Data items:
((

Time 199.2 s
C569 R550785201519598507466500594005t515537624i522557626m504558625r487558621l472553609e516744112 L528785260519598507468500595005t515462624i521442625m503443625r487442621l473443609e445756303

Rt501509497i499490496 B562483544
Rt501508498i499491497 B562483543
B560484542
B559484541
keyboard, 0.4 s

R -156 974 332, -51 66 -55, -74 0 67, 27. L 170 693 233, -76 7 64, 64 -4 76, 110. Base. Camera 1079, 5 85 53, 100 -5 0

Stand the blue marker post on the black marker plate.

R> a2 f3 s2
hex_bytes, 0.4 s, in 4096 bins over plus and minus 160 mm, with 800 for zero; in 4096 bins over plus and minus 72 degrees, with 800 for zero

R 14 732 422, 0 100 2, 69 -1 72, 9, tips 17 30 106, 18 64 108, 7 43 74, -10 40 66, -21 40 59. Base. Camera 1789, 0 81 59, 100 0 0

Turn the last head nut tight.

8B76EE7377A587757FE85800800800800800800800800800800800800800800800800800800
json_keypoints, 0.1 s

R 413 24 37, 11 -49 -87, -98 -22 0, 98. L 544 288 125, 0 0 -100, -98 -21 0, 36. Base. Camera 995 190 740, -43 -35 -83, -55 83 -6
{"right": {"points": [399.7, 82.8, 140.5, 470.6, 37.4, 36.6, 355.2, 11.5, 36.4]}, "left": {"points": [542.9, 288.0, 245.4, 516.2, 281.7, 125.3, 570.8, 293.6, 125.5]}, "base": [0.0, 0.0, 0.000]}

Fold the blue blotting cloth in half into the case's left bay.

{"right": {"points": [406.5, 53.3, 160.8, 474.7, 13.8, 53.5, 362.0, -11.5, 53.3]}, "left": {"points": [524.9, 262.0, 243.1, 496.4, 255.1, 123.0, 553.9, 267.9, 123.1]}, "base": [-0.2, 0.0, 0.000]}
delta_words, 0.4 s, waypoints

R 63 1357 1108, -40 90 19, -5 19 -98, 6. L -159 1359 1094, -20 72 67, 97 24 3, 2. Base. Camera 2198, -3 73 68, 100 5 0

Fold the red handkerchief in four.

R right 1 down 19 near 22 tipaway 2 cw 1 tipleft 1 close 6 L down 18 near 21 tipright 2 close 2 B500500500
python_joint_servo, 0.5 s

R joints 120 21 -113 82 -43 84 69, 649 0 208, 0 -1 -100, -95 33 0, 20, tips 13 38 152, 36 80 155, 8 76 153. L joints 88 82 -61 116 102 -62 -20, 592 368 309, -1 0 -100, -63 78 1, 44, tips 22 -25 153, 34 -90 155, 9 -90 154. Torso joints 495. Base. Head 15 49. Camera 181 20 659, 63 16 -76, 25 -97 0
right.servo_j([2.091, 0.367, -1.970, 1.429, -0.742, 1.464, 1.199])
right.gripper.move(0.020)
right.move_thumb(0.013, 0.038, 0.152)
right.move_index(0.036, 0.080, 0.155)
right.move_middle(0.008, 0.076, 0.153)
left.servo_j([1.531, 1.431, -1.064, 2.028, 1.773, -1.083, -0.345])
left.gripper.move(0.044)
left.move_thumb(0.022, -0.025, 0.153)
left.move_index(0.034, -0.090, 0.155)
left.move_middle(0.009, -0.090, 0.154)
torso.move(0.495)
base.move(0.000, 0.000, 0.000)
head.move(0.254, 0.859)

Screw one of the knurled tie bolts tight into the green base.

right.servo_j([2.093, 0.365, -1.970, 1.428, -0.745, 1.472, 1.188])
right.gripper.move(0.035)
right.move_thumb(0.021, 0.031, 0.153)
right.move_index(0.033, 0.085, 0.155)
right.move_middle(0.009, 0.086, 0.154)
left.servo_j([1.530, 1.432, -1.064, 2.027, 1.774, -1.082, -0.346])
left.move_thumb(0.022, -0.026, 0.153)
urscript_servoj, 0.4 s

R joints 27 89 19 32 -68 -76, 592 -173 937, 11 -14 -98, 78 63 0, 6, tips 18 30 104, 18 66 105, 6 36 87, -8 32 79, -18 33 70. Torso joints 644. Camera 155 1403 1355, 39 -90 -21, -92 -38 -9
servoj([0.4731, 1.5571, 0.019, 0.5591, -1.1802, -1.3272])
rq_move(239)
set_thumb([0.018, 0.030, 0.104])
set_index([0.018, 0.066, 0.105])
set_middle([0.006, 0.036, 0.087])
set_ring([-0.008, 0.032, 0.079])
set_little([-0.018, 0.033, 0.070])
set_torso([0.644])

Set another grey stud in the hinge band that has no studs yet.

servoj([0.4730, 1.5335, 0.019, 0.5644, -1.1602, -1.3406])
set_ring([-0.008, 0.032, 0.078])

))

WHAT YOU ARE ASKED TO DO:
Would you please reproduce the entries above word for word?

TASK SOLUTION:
Time 199.2 s
C569 R550785201519598507466500594005t515537624i522557626m504558625r487558621l472553609e516744112 L528785260519598507468500595005t515462624i521442625m503443625r487442621l473443609e445756303

Rt501509497i499490496 B562483544
Rt501508498i499491497 B562483543
B560484542
B559484541
keyboard, 0.4 s

R -156 974 332, -51 66 -55, -74 0 67, 27. L 170 693 233, -76 7 64, 64 -4 76, 110. Base. Camera 1079, 5 85 53, 100 -5 0

Stand the blue marker post on the black marker plate.

R> a2 f3 s2
hex_bytes, 0.4 s, in 4096 bins over plus and minus 160 mm, with 800 for zero; in 4096 bins over plus and minus 72 degrees, with 800 for zero

R 14 732 422, 0 100 2, 69 -1 72, 9, tips 17 30 106, 18 64 108, 7 43 74, -10 40 66, -21 40 59. Base. Camera 1789, 0 81 59, 100 0 0

Turn the last head nut tight.

8B76EE7377A587757FE85800800800800800800800800800800800800800800800800800800
json_keypoints, 0.1 s

R 413 24 37, 11 -49 -87, -98 -22 0, 98. L 544 288 125, 0 0 -100, -98 -21 0, 36. Base. Camera 995 190 740, -43 -35 -83, -55 83 -6
{"right": {"points": [399.7, 82.8, 140.5, 470.6, 37.4, 36.6, 355.2, 11.5, 36.4]}, "left": {"points": [542.9, 288.0, 245.4, 516.2, 281.7, 125.3, 570.8, 293.6, 125.5]}, "base": [0.0, 0.0, 0.000]}

Fold the blue blotting cloth in half into the case's left bay.

{"right": {"points": [406.5, 53.3, 160.8, 474.7, 13.8, 53.5, 362.0, -11.5, 53.3]}, "left": {"points": [524.9, 262.0, 243.1, 496.4, 255.1, 123.0, 553.9, 267.9, 123.1]}, "base": [-0.2, 0.0, 0.000]}
delta_words, 0.4 s, waypoints

R 63 1357 1108, -40 90 19, -5 19 -98, 6. L -159 1359 1094, -20 72 67, 97 24 3, 2. Base. Camera 2198, -3 73 68, 100 5 0

Fold the red handkerchief in four.

R right 1 down 19 near 22 tipaway 2 cw 1 tipleft 1 close 6 L down 18 near 21 tipright 2 close 2 B500500500
python_joint_servo, 0.5 s

R joints 120 21 -113 82 -43 84 69, 649 0 208, 0 -1 -100, -95 33 0, 20, tips 13 38 152, 36 80 155, 8 76 153. L joints 88 82 -61 116 102 -62 -20, 592 368 309, -1 0 -100, -63 78 1, 44, tips 22 -25 153, 34 -90 155, 9 -90 154. Torso joints 495. Base. Head 15 49. Camera 181 20 659, 63 16 -76, 25 -97 0
right.servo_j([2.091, 0.367, -1.970, 1.429, -0.742, 1.464, 1.199])
right.gripper.move(0.020)
right.move_thumb(0.013, 0.038, 0.152)
right.move_index(0.036, 0.080, 0.155)
right.move_middle(0.008, 0.076, 0.153)
left.servo_j([1.531, 1.431, -1.064, 2.028, 1.773, -1.083, -0.345])
left.gripper.move(0.044)
left.move_thumb(0.022, -0.025, 0.153)
left.move_index(0.034, -0.090, 0.155)
left.move_middle(0.009, -0.090, 0.154)
torso.move(0.495)
base.move(0.000, 0.000, 0.000)
head.move(0.254, 0.859)

Screw one of the knurled tie bolts tight into the green base.

right.servo_j([2.093, 0.365, -1.970, 1.428, -0.745, 1.472, 1.188])
right.gripper.move(0.035)
right.move_thumb(0.021, 0.031, 0.153)
right.move_index(0.033, 0.085, 0.155)
right.move_middle(0.009, 0.086, 0.154)
left.servo_j([1.530, 1.432, -1.064, 2.027, 1.774, -1.082, -0.346])
left.move_thumb(0.022, -0.026, 0.153)
urscript_servoj, 0.4 s

R joints 27 89 19 32 -68 -76, 592 -173 937, 11 -14 -98, 78 63 0, 6, tips 18 30 104, 18 66 105, 6 36 87, -8 32 79, -18 33 70. Torso joints 644. Camera 155 1403 1355, 39 -90 -21, -92 -38 -9
servoj([0.4731, 1.5571, 0.019, 0.5591, -1.1802, -1.3272])
rq_move(239)
set_thumb([0.018, 0.030, 0.104])
set_index([0.018, 0.066, 0.105])
set_middle([0.006, 0.036, 0.087])
set_ring([-0.008, 0.032, 0.079])
set_little([-0.018, 0.033, 0.070])
set_torso([0.644])

Set another grey stud in the hinge band that has no studs yet.

servoj([0.4730, 1.5335, 0.019, 0.5644, -1.1602, -1.3406])
set_ring([-0.008, 0.032, 0.078])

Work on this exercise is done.